Momentu (lat.);Espaço pequenissimo de tempo; ápice; instante; tempo ou ocasião em que alguma coisa se faz ou acontece
2007-08-22
Desbundar
Esta é a musica que o meu filho anda a desbundar. A "Ilha das Cores" é um programa infantil, do canal 2. O Duarte adora e eu recomendo vivamente!
Tentei colocar aqui o video do You Tube, mas associado a ele, aparece pornografia. É lamentavel...
2007-08-21
Mala, procura-se
Preciso de uma mala nova.
A minha mala actual tem tudo e mais alguma coisa lá dentro e já não suporta mais nada. Tenho a minha carteira, a carteira dos documentos do Duarte, o porta-moedas, a bolsa dos comprimidos, a agenda, lenços de papel,acessórios das lentes de contacto, esferografica, bloco de apontamentos, batons e gloss, tretas e afins, mais um par de meias e meia volta, uns brinquedos também!
Preciso de uma mala nova, mas ainda não encontrei nenhuma que me caia no goto… Tem que ser prática, relativamente grande e ter muitos bolsinhos, para o telelé, chaves e tretas afins… mas porque é que trago tanta coisa dentro da mala?! Ideias aceitam-se… o melhor era fazer uma, não era?
Sou tão esquisita e estou cada vez pior!
2007-08-19
Pensamento Positivo
O concerto da Marisa foi absolutamente extraordinário, divino. Fiquei completamente extasiada e feliz. Recomendo vivamente.
O fim-de-semana foi cansativo, mas muito positivo.
Obrigada a todos.
2007-08-17
I won't let the sun go down on me
Na onda das boas energias sentidas ontem à noite, continuo com boas energias hoje!
Fiz uma deliciosa quiche para jantar, acompanhada de amigos e uma excelente sobremesa trazida pela amiga (um beijinho para ela e para a Palominha dela!!). Fomos tomar café, passo a publicidade, ao Arte Caffé e que bem se estava, acompanhada de outra amiga e de óptima música a animar o ambiente. Que bem me soube desanuviar de um dia que tinha sido tão cansativo.
Ela não imagina a falta que me faz. Amigas à distância. Há muitos anos que assim é e no entanto continuamos amigas à brava! A falta que ela me faz… sabe tão bem quando temos uns bocaditos de energia positiva. Obrigada amiga.

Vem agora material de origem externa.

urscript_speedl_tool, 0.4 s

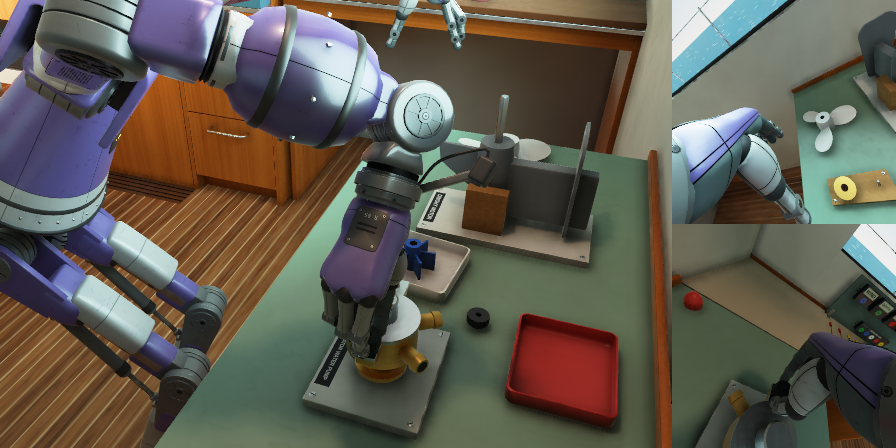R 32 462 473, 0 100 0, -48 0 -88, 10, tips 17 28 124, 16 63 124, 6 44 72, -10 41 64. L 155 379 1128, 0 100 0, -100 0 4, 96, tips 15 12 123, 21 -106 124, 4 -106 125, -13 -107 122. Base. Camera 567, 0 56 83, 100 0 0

Hoje é dia de Mariza no Convento de Cristo. Vou jantar ao Macdonald’s (passando a publicidade), mas não recomendo, faz mal à saúde. Devia comer umas sardinhitas, com pimento assado, para acompanhar o fado… mas depois ficava a arrotar a pimento toda a noite! …e isso não pode ser!
Deixo esta música, que ouvi ontem e já não ouvia há tanto tempo
Energia Positiva
2007-08-13
Paraiso
Andamos, andamos, subimos, subimos e finalmente chegamos a Terras de Bouro, à Quinta Ninfa dos Sonhos, mais conhecida por “casa do Stevie”!
Que bem que soube estar de volta ao verde, ao ar do Gerês e ao Homem, o meu rio…
Não podemos demorar tanto tempo a voltar, um ano, são muitos dias! Passou tão depressa o fim-de-semana que soube a pouco, mas deu para “matar” saudades e revitalizar a mente, que tem andado muito cansada…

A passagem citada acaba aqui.